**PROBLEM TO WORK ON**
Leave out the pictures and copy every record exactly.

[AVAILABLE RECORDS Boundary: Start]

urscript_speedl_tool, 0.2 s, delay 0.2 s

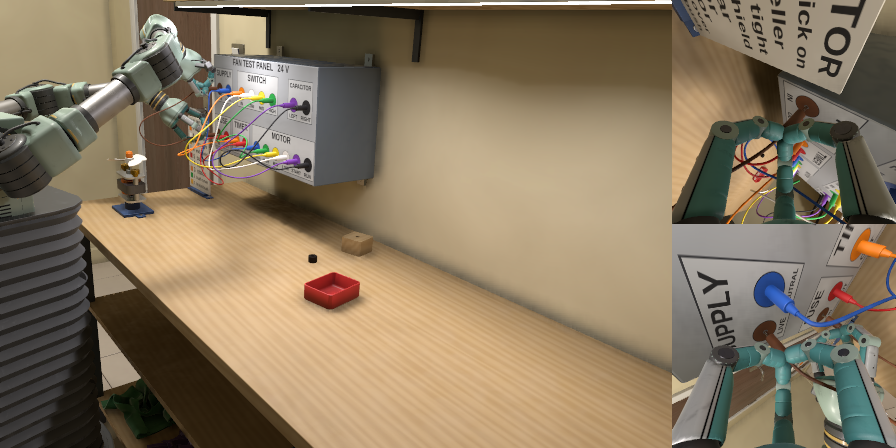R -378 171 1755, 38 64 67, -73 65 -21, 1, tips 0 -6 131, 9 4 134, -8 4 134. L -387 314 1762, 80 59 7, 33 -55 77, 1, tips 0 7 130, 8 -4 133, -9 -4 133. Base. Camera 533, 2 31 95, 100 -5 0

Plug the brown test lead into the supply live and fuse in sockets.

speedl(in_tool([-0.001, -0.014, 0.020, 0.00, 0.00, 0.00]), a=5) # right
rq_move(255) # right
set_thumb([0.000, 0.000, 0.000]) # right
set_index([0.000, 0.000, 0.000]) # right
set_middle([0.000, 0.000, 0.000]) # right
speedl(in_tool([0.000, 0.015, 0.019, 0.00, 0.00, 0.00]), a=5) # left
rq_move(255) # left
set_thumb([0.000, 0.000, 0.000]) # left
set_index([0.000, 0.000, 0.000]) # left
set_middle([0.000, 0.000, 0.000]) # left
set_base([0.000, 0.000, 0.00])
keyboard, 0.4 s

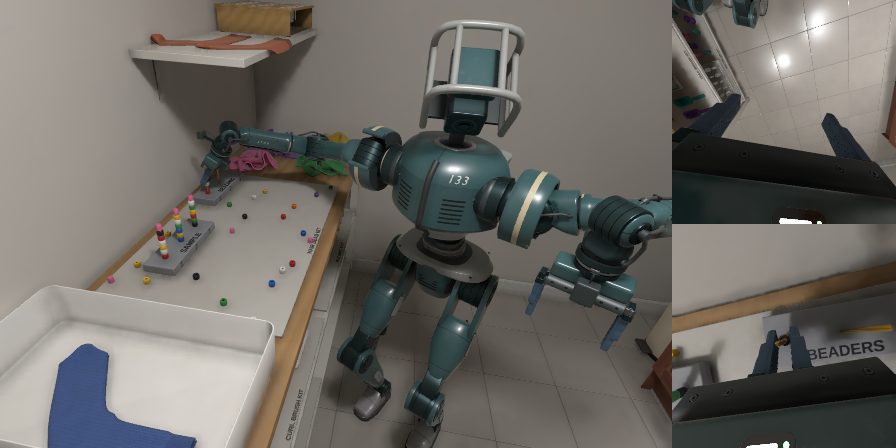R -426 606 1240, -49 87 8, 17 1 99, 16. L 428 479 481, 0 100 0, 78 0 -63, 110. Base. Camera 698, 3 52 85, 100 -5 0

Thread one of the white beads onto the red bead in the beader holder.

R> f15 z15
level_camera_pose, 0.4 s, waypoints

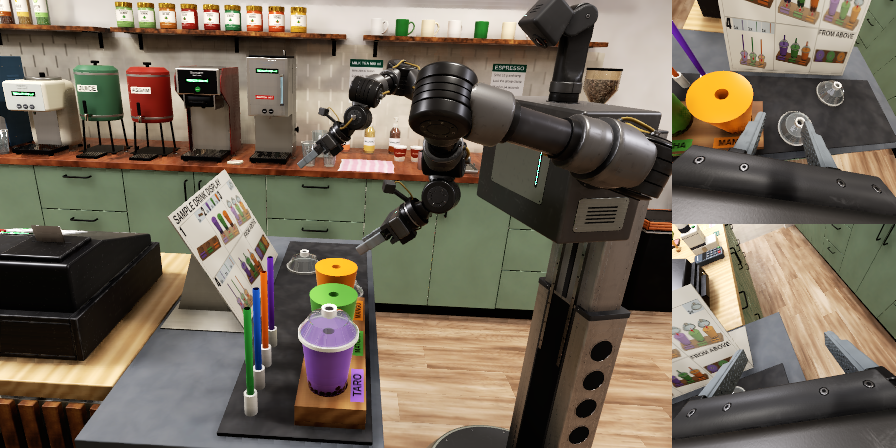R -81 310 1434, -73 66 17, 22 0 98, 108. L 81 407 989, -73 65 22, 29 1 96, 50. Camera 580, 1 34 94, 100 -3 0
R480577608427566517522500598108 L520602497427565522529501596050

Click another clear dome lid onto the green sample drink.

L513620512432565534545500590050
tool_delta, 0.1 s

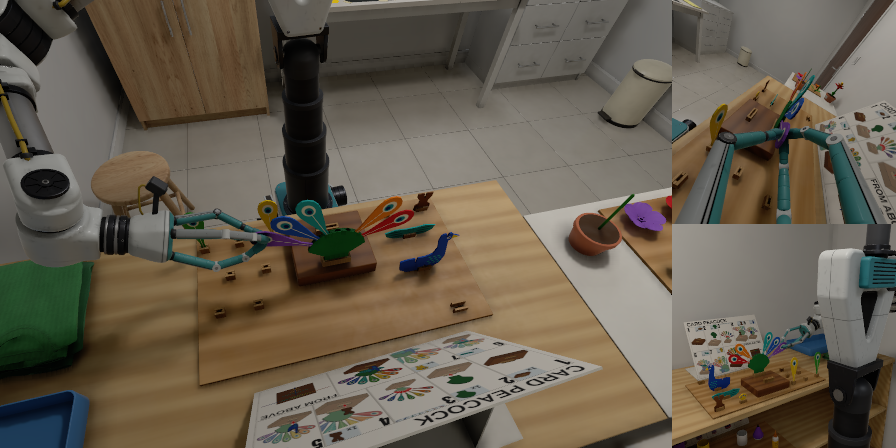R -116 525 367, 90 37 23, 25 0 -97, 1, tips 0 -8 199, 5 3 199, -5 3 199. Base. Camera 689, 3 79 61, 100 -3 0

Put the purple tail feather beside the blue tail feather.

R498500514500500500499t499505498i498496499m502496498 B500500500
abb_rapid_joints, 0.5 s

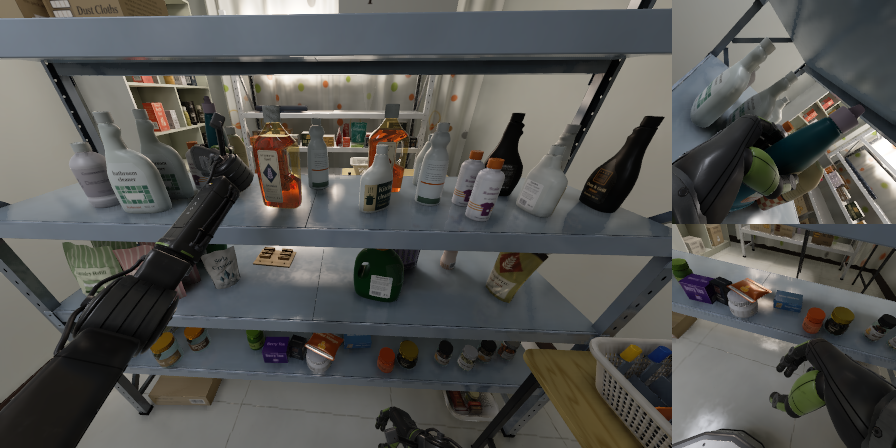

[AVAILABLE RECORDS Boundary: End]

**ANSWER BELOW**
urscript_speedl_tool, 0.2 s, delay 0.2 s

R -378 171 1755, 38 64 67, -73 65 -21, 1, tips 0 -6 131, 9 4 134, -8 4 134. L -387 314 1762, 80 59 7, 33 -55 77, 1, tips 0 7 130, 8 -4 133, -9 -4 133. Base. Camera 533, 2 31 95, 100 -5 0

Plug the brown test lead into the supply live and fuse in sockets.

speedl(in_tool([-0.001, -0.014, 0.020, 0.00, 0.00, 0.00]), a=5) # right
rq_move(255) # right
set_thumb([0.000, 0.000, 0.000]) # right
set_index([0.000, 0.000, 0.000]) # right
set_middle([0.000, 0.000, 0.000]) # right
speedl(in_tool([0.000, 0.015, 0.019, 0.00, 0.00, 0.00]), a=5) # left
rq_move(255) # left
set_thumb([0.000, 0.000, 0.000]) # left
set_index([0.000, 0.000, 0.000]) # left
set_middle([0.000, 0.000, 0.000]) # left
set_base([0.000, 0.000, 0.00])
keyboard, 0.4 s

R -426 606 1240, -49 87 8, 17 1 99, 16. L 428 479 481, 0 100 0, 78 0 -63, 110. Base. Camera 698, 3 52 85, 100 -5 0

Thread one of the white beads onto the red bead in the beader holder.

R> f15 z15
level_camera_pose, 0.4 s, waypoints

R -81 310 1434, -73 66 17, 22 0 98, 108. L 81 407 989, -73 65 22, 29 1 96, 50. Camera 580, 1 34 94, 100 -3 0
R480577608427566517522500598108 L520602497427565522529501596050

Click another clear dome lid onto the green sample drink.

L513620512432565534545500590050
tool_delta, 0.1 s

R -116 525 367, 90 37 23, 25 0 -97, 1, tips 0 -8 199, 5 3 199, -5 3 199. Base. Camera 689, 3 79 61, 100 -3 0

Put the purple tail feather beside the blue tail feather.

R498500514500500500499t499505498i498496499m502496498 B500500500
abb_rapid_joints, 0.5 s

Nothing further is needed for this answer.